Verband bekräftigt Prognose für 2008
Maschinenbauer lassen sich von Finanzkrise nicht beirren

Die deutschen Maschinenbauer halten trotz Sorgen über die Entwicklung der Weltwirtschaft an ihren Erwartungen fest. Allerdings hatte der Verband Deutscher Maschinen- und Anlagenbau (VDMA) bereits zuvor seine Prognose nach unten korrigiert. 2007 dürfte ein Rekordjahr für die Branche gewesen sein.

HB FRANKFURT. Das Produktionsvolumen werde in diesem Jahr um real fünf Prozent zulegen, sagte der Präsident des Verbandes Deutscher Maschinen- und Anlagenbau (VDMA), Manfred Wittenstein, am Dienstag in Frankfurt. Der Verband hatte die Latte für 2008 bereits tiefer gehängt, für das vergangene Jahr hatte er ein Plus von elf Prozent in Aussicht gestellt. Genaue Zahlen liegen noch nicht vor. Wittenstein bekräftigte, dass die Branche nach rund 50 000 zusätzlichen Arbeitsplätzen 2007 im laufenden Jahr nur noch etwa 10 000 Stellen schaffen werde.

Sorge bereiten den Maschinenherstellern der hohe Euro-Kurs und die Krisen an den Finanzmärkten. Durch den schwachen Dollar seien Aufträge an Wettbewerber aus Japan und dem Dollar-Raum verloren gegangen. Im größten Auslandsmarkt, den USA, sei 2007 der Handel mit Maschinen und Anlagen „Made in Germany“ leicht zurückgegangen.

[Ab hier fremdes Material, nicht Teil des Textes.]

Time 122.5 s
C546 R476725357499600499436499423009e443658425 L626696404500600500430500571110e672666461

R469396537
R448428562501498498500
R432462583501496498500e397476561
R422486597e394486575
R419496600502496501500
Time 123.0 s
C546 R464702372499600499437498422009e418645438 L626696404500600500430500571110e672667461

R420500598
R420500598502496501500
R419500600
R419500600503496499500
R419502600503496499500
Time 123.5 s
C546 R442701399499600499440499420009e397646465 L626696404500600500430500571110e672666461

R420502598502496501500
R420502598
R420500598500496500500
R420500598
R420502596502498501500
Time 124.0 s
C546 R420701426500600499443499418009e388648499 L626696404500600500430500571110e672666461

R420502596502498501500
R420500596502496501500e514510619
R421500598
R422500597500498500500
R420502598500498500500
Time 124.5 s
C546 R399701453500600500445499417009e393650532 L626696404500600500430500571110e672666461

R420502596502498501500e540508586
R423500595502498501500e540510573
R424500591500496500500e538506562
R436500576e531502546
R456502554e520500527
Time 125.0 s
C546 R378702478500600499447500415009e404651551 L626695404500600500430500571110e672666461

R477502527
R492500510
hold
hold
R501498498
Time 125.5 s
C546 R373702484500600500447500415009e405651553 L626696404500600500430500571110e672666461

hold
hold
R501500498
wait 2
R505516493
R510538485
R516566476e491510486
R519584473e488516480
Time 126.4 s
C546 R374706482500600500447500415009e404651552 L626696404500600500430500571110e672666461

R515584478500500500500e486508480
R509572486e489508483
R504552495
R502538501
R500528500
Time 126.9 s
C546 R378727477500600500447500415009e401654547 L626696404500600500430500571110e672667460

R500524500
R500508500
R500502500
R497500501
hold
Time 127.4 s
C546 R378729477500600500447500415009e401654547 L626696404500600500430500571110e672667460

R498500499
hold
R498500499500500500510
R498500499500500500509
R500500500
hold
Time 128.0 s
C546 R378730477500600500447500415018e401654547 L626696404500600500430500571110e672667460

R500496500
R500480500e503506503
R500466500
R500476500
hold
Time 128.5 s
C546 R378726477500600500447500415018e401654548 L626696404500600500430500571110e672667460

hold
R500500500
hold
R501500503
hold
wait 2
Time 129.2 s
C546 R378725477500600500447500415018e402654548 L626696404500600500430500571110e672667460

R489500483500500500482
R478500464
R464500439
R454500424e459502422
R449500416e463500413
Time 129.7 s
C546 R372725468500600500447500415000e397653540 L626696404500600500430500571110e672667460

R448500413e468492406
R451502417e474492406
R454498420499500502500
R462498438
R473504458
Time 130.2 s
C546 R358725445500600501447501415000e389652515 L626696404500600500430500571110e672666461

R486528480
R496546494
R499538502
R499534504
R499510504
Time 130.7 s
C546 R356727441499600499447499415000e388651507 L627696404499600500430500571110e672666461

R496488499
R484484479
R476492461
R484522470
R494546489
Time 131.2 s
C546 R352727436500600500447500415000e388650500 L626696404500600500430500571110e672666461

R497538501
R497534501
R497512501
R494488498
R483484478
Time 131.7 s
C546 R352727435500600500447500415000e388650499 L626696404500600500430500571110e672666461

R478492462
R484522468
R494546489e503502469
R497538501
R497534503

Die Tendenz bleibe negativ, warnte Wittenstein. „Die Immobilienkrise wurde über die Bankenkrise zur allgemeinen Finanzmarktkrise und droht nun die Realwirtschaft zu infizieren.“ Der VDMA gehe davon aus, dass die Weltwirtschaft in diesem Jahr an Tempo verlieren werde. Dies habe der Verband in seiner Prognose aber bereits berücksichtigt. „Wir profitieren nun davon, dass wir mit einer vorsichtigen Setzung in die Prognoserunde 2007/08 eingestiegen sind.“

Die Maschinenbauer dürften ein Rekordjahr hinter sich haben. Die Prognosen ließen ein Produktionsvolumen von 181 Mrd. Euro erwarten, Die Exportquote lag bei 76,5 Prozent. Vor allem Baustoff- und Bergbaumaschinen, aber auch Anlagen für die Textil- und Nahrungsmittelindustrie fanden reißenden Absatz.

Die Branche beschäftigt rund 935 000 Menschen.